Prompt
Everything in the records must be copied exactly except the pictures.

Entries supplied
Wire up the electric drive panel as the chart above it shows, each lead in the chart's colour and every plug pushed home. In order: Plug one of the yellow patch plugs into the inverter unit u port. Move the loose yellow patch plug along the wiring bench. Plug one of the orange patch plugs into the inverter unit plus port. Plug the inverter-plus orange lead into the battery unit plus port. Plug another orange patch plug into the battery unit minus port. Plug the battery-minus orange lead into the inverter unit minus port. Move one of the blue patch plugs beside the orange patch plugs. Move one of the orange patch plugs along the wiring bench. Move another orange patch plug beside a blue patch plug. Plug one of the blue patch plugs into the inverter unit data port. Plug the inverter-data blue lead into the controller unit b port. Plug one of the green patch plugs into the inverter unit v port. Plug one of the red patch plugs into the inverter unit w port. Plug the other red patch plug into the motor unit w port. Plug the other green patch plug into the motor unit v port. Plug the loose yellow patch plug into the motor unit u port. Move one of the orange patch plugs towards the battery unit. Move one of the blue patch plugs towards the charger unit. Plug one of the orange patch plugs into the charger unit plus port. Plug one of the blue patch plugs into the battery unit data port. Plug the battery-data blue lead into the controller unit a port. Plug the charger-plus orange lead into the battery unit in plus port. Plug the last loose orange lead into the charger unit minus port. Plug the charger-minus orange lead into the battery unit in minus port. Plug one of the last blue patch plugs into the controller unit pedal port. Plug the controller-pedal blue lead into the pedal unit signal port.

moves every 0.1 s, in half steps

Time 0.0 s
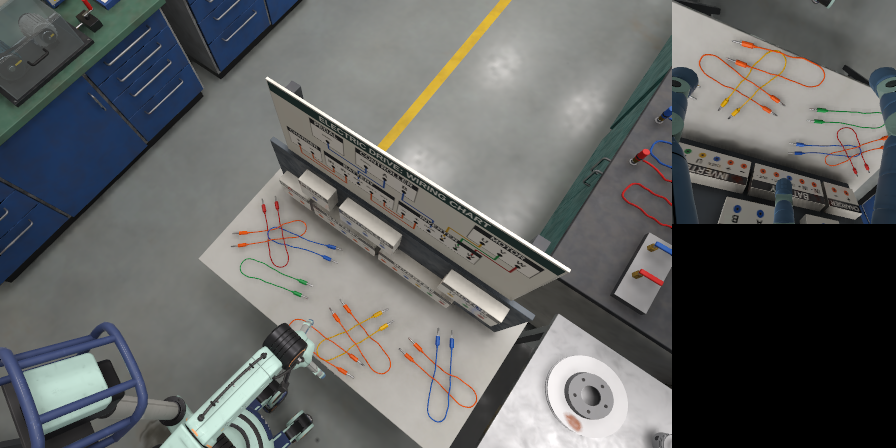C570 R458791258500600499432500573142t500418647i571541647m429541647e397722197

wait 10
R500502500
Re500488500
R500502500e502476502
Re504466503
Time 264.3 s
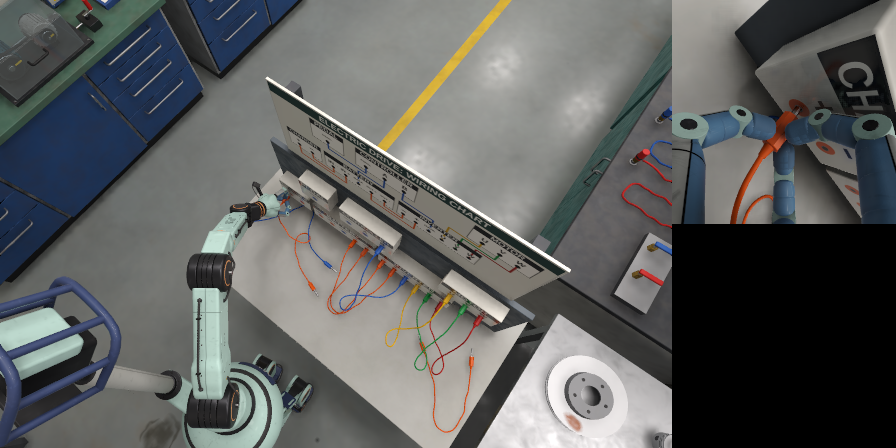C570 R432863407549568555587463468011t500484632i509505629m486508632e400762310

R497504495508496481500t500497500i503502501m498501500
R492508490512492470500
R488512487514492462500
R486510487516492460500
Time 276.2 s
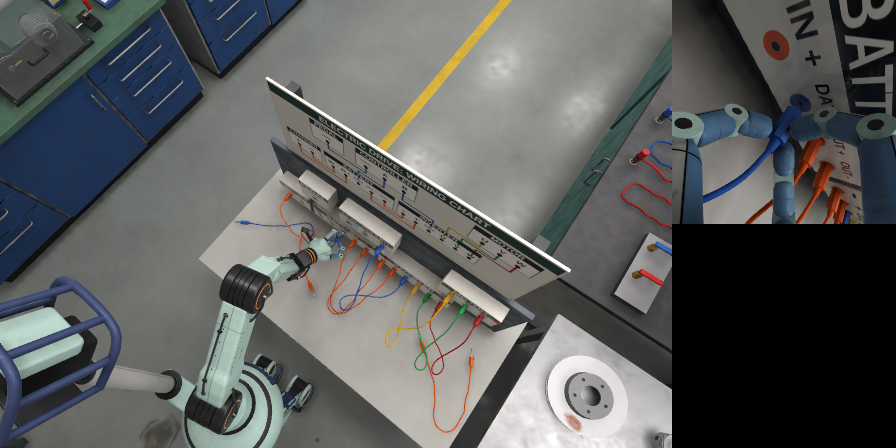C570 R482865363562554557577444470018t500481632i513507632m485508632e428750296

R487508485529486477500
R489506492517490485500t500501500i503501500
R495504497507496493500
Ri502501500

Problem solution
Wire up the electric drive panel as the chart above it shows, each lead in the chart's colour and every plug pushed home. In order: Plug one of the yellow patch plugs into the inverter unit u port. Move the loose yellow patch plug along the wiring bench. Plug one of the orange patch plugs into the inverter unit plus port. Plug the inverter-plus orange lead into the battery unit plus port. Plug another orange patch plug into the battery unit minus port. Plug the battery-minus orange lead into the inverter unit minus port. Move one of the blue patch plugs beside the orange patch plugs. Move one of the orange patch plugs along the wiring bench. Move another orange patch plug beside a blue patch plug. Plug one of the blue patch plugs into the inverter unit data port. Plug the inverter-data blue lead into the controller unit b port. Plug one of the green patch plugs into the inverter unit v port. Plug one of the red patch plugs into the inverter unit w port. Plug the other red patch plug into the motor unit w port. Plug the other green patch plug into the motor unit v port. Plug the loose yellow patch plug into the motor unit u port. Move one of the orange patch plugs towards the battery unit. Move one of the blue patch plugs towards the charger unit. Plug one of the orange patch plugs into the charger unit plus port. Plug one of the blue patch plugs into the battery unit data port. Plug the battery-data blue lead into the controller unit a port. Plug the charger-plus orange lead into the battery unit in plus port. Plug the last loose orange lead into the charger unit minus port. Plug the charger-minus orange lead into the battery unit in minus port. Plug one of the last blue patch plugs into the controller unit pedal port. Plug the controller-pedal blue lead into the pedal unit signal port.

moves every 0.1 s, in half steps

Time 0.0 s
C570 R458791258500600499432500573142t500418647i571541647m429541647e397722197

wait 10
R500502500
Re500488500
R500502500e502476502
Re504466503
Time 264.3 s
C570 R432863407549568555587463468011t500484632i509505629m486508632e400762310

R497504495508496481500t500497500i503502501m498501500
R492508490512492470500
R488512487514492462500
R486510487516492460500
Time 276.2 s
C570 R482865363562554557577444470018t500481632i513507632m485508632e428750296

R487508485529486477500
R489506492517490485500t500501500i503501500
R495504497507496493500
Ri502501500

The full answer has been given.